Перед входом в галерею Мартыновский по обычаю остановился, чтобы разглядеть припаркованные машины, в основном красные и белые, но и чёрные тоже порой прихватывал. Прохожие Тверского района, как всегда, были одеты со вкусом, в основном в кожу и перчатки, но иногда в меха и варежки.

Двойной подбородок разгладился, взгляд взлетел и впился в чёрную мраморную табличку. Памятный квадрат сообщал, что галерея принадлежит Михаилу Узину и называется непонятно, но лаконично «УЕТ».

Мартыновский заулыбался, закивал, затем скруглился и ещё раз оглядел спешащие по делам кожу и перчатки.

Как прекрасно одеты! – повторно отметил он и, с сожалением посмотрев на свои старые ботинки, наконец, открыл дверь.

Ему навстречу вылетел Миша.

– Уже битый час здесь ошиваешься! Чего не заходишь? – Мишу трясло от нетерпения. Быстрее раздевайся и смотри, – тараторил Узин, указывая на расставленные с вечера картины. – Да подойди ты поближе!

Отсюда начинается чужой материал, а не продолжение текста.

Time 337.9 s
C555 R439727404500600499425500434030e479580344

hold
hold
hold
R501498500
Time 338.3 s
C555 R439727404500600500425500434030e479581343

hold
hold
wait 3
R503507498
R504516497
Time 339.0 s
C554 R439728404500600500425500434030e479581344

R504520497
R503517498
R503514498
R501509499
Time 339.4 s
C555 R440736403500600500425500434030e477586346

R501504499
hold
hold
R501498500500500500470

Сам же приближаться не стал, нужно было сохранить сознание в целостности.

– Боже, – спустя несколько минут произнёс куратор, – картины словно слились в одно целое, в одну фигуру.

– Да-да. Они заставляют погрузиться в себя. Что чувствуешь? – поспешил уточнить Узин, ломая руки.

– Что скучаю по дому, – смущённо ответил куратор. – Как ты этого добился?

– Лучше не спрашивай. Что-то странное происходило вчера, – произнёс Миша, снова погружаясь в одному ему известные мысли.

До самого открытия Алекс развешивал картины, точно следуя тому порядку, который выстроила Янита. Миша нервно ходил по залу, предчувствуя, что сегодня гости будут ещё дольше толпиться перед экспонатами и упоённо вбирать богатство образов. Поражённым журналистам не удастся быть красноречивыми, их хватит лишь на то, чтобы оставить в блокнотах заметки с лестными отзывами. А дальше по нарастающей: всемирная известность, заинтригованные коллекционеры, деньги, деньги, деньги. Единственное, чего никак не мог постичь Миша, – как в несуразной провинциалке появился дар видеть другую сторону – душу полотен.